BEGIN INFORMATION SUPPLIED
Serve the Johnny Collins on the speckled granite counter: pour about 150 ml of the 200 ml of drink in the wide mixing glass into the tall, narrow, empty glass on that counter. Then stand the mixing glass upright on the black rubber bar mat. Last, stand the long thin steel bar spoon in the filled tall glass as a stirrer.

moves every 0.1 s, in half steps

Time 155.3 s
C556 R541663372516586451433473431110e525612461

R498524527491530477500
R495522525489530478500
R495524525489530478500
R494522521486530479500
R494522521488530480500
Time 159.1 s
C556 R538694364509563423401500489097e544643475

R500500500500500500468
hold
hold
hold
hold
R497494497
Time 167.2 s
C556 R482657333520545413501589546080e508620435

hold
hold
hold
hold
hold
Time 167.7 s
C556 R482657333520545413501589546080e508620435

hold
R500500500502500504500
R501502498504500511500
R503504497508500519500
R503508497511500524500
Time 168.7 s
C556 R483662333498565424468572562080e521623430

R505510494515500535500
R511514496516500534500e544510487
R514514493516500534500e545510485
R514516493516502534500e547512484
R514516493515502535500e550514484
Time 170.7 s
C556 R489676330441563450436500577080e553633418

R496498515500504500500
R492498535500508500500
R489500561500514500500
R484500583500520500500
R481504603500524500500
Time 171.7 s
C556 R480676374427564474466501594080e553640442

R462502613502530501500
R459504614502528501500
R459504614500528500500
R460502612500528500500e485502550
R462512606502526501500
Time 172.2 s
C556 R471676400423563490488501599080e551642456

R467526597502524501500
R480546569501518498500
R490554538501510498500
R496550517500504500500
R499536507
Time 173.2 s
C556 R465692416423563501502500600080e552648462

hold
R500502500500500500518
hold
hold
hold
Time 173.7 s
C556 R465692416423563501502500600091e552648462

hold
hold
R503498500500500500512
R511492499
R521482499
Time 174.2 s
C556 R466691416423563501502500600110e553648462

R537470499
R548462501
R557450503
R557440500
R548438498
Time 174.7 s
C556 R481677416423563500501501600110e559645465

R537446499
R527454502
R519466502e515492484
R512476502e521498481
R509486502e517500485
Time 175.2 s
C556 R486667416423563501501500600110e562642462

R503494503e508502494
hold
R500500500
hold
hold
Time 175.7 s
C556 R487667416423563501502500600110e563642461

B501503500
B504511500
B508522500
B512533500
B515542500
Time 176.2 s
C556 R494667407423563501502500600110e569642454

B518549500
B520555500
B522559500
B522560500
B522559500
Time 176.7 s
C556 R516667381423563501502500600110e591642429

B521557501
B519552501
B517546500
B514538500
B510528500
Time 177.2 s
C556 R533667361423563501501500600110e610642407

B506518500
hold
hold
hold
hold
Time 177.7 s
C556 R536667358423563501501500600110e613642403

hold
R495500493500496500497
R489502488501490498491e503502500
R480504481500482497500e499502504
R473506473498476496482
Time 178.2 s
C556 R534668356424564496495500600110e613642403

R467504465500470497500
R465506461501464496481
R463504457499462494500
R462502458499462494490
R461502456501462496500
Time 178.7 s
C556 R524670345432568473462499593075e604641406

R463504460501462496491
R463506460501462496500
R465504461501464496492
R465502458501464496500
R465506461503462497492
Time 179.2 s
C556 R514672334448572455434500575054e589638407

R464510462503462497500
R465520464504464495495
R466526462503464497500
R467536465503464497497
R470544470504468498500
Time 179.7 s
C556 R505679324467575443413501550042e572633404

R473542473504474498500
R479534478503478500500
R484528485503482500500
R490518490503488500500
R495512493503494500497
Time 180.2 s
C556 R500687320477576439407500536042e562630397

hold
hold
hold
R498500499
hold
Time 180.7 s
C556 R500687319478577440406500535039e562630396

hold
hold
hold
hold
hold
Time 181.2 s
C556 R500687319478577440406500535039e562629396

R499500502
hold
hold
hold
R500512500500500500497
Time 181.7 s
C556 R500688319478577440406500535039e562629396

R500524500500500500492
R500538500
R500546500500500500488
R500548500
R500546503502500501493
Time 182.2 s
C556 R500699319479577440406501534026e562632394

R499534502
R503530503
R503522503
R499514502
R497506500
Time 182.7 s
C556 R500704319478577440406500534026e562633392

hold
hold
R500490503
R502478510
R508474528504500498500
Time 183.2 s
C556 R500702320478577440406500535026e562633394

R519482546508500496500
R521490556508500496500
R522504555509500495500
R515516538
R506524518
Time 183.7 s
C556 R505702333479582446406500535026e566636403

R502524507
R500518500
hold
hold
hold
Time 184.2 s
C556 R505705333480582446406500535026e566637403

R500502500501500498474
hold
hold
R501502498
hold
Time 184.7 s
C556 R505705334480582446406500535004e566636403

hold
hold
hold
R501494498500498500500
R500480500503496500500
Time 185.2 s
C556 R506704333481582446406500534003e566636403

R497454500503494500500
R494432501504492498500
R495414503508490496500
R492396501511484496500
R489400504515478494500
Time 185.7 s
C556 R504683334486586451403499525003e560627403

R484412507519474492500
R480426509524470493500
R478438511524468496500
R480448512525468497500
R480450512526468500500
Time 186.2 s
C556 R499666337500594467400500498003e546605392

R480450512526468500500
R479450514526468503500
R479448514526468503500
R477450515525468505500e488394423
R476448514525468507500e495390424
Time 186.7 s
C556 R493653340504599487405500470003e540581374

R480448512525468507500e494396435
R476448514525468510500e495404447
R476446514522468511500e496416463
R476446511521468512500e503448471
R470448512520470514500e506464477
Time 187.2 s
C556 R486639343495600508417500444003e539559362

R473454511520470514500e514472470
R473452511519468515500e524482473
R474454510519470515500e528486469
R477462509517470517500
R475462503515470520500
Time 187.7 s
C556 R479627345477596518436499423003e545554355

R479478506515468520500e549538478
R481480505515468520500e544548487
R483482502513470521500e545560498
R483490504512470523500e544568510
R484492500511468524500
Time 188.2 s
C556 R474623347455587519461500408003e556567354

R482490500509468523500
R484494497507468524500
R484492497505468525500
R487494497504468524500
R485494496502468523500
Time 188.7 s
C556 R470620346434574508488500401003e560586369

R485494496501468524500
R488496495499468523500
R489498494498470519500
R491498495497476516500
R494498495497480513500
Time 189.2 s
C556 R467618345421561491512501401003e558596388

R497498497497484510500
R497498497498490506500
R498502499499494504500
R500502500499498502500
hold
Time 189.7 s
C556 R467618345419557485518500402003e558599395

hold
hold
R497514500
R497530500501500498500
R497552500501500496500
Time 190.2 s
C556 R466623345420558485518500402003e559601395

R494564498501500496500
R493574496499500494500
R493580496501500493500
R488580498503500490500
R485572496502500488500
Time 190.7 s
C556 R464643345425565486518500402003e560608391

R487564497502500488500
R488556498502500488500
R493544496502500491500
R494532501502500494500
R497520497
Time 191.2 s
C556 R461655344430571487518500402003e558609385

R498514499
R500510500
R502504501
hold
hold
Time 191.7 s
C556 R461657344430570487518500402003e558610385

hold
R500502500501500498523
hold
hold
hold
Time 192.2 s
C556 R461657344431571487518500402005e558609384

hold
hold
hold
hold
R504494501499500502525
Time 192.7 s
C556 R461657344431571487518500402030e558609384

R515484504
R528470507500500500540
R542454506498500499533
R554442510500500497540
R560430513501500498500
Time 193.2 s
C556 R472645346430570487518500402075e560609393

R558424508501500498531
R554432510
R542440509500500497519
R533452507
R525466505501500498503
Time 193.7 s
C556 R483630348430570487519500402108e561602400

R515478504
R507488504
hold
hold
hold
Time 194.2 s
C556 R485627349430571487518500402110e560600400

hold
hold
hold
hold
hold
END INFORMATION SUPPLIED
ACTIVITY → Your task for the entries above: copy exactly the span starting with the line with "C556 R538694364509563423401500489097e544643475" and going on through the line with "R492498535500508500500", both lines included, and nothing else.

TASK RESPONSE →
C556 R538694364509563423401500489097e544643475

R500500500500500500468
hold
hold
hold
hold
R497494497
Time 167.2 s
C556 R482657333520545413501589546080e508620435

hold
hold
hold
hold
hold
Time 167.7 s
C556 R482657333520545413501589546080e508620435

hold
R500500500502500504500
R501502498504500511500
R503504497508500519500
R503508497511500524500
Time 168.7 s
C556 R483662333498565424468572562080e521623430

R505510494515500535500
R511514496516500534500e544510487
R514514493516500534500e545510485
R514516493516502534500e547512484
R514516493515502535500e550514484
Time 170.7 s
C556 R489676330441563450436500577080e553633418

R496498515500504500500
R492498535500508500500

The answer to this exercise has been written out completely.